The Property Tax Module analyzes revenue yield and incidence of current state and local taxes on real and personal property. It can also analyze the revenue and incidence impacts of statewide policy changes in property tax, including the effect of circuit breakers, homestead exemptions, and other tax reduction devices. Each record in the microdata set includes real and personal property data such as homeowner status, home value, rent, vehicle count, and vehicle value. The tax calculators in this module reflect the property tax policies of a range of state and local jurisdictions. Applying those calculators to the database produces separate estimates for property taxes on owner-occupied homes, residential rental property, business property, vacation homes, motor vehicles, and real estate transfers.

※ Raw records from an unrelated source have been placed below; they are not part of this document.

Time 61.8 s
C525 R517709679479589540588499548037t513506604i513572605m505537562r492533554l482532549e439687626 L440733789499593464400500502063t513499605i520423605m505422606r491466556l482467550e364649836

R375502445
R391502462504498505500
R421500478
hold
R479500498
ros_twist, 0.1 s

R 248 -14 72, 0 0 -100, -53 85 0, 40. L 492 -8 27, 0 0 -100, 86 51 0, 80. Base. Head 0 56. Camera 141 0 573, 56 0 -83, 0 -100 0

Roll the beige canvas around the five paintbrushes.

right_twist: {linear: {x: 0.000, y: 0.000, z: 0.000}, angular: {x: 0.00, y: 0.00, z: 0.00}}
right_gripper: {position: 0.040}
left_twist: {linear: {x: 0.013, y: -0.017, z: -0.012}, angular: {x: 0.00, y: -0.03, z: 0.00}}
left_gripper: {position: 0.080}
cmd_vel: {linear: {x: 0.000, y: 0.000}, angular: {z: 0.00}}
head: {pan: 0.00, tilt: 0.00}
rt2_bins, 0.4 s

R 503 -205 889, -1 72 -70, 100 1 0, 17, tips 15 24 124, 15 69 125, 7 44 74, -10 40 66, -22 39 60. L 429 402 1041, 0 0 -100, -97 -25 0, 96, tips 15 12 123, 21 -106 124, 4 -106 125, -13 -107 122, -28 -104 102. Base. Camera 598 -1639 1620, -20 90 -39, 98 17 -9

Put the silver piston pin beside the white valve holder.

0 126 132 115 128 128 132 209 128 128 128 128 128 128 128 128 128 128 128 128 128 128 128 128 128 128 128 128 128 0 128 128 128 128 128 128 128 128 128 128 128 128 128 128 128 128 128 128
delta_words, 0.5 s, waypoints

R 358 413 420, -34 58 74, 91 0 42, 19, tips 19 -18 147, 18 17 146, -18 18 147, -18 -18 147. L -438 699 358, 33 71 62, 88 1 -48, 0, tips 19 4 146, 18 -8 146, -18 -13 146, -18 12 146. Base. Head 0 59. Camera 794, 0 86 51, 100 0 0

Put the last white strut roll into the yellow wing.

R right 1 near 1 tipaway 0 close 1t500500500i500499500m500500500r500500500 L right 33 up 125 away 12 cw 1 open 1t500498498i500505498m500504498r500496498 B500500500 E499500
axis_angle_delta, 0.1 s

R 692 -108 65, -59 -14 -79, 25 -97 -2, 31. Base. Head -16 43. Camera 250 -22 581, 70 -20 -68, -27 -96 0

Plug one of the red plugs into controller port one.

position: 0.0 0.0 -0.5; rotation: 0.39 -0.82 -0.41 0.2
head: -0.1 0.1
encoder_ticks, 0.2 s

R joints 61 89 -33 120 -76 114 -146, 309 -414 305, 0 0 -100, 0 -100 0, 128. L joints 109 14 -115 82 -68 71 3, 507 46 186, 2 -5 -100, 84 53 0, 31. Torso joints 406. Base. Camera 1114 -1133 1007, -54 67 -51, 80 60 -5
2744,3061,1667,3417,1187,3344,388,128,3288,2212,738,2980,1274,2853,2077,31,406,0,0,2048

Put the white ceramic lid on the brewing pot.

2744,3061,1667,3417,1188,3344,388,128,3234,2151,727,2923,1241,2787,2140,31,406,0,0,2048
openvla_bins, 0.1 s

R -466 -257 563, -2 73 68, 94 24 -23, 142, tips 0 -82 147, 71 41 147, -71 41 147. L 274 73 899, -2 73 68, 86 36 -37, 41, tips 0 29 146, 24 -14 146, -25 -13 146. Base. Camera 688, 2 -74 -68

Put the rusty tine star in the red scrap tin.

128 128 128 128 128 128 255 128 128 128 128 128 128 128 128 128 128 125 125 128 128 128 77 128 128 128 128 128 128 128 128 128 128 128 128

ITEP TAX MICROSIMULATION MODEL DATA SOURCES
The ITEP Model uses the following microdata sets and aggregate data:
IRS Individual Public Use Tax Files; American Community Survey Public Use Microdata Samples; IRS Statistics of Income, Individual Tax, By State; IRS Statistics of Income, Business Tax, National and By State; Bureau of Labor Statistics Consumer Expenditure Survey; Census American Community Survey tabular data; Survey of Income and Program Participation; Panel Study of Income Dynamics; Survey of Consumer Finances; miscellaneous IRS data; state tax, budget, and fiscal agency data from all 50 states and the District of Columbia; state assessors data; Census Government Finance data; Congressional Budget Office and Joint Committee on Taxation forecasts; Bureau of Economic Analysis (BEA) Gross Domestic Product by State and National, by Industry; BEA Personal Consumption Expenditures National and by State; BEA Fixed Assets By Industry; BEA Input-Output Accounts Data; American Housing Survey; Census of Population Housing; Energy Information Administration; state transportation department data; Federal Highway Administration (FHWA) Highway Statistics series; FHWA’s National Household Travel Survey; U.S. Department of Transportation Bureau of Transportation Statistics; National Equity Atlas (produced by PolicyLink and the USC Program for Environmental and Regional Equity); Census County Business Patterns; U.S. Department of Agriculture National Household Food Acquisition and Purchase Survey; U.S. Travel Association reports; American National Election Studies; National League of Cities; Centers for Disease Control and Prevention; Kaiser Family Foundation; Rental Housing Finance Survey; Zillow Price-to-Rent Ratio data; EY reports; Lincoln Institute of Land Policy and Minnesota Center for Fiscal Excellence reports; Current Population Survey Tobacco Use Supplement; Orzechowski and Walker’s Tax Burden on Tobacco; Distilled Spirits Council data; state liquor agency data; American Gaming Association; U.S. Department of Education National Center for Education Statistics; Insurance Information Institute; Society of Actuaries data; Federal Reserve Board, Financial Accounts of the United States.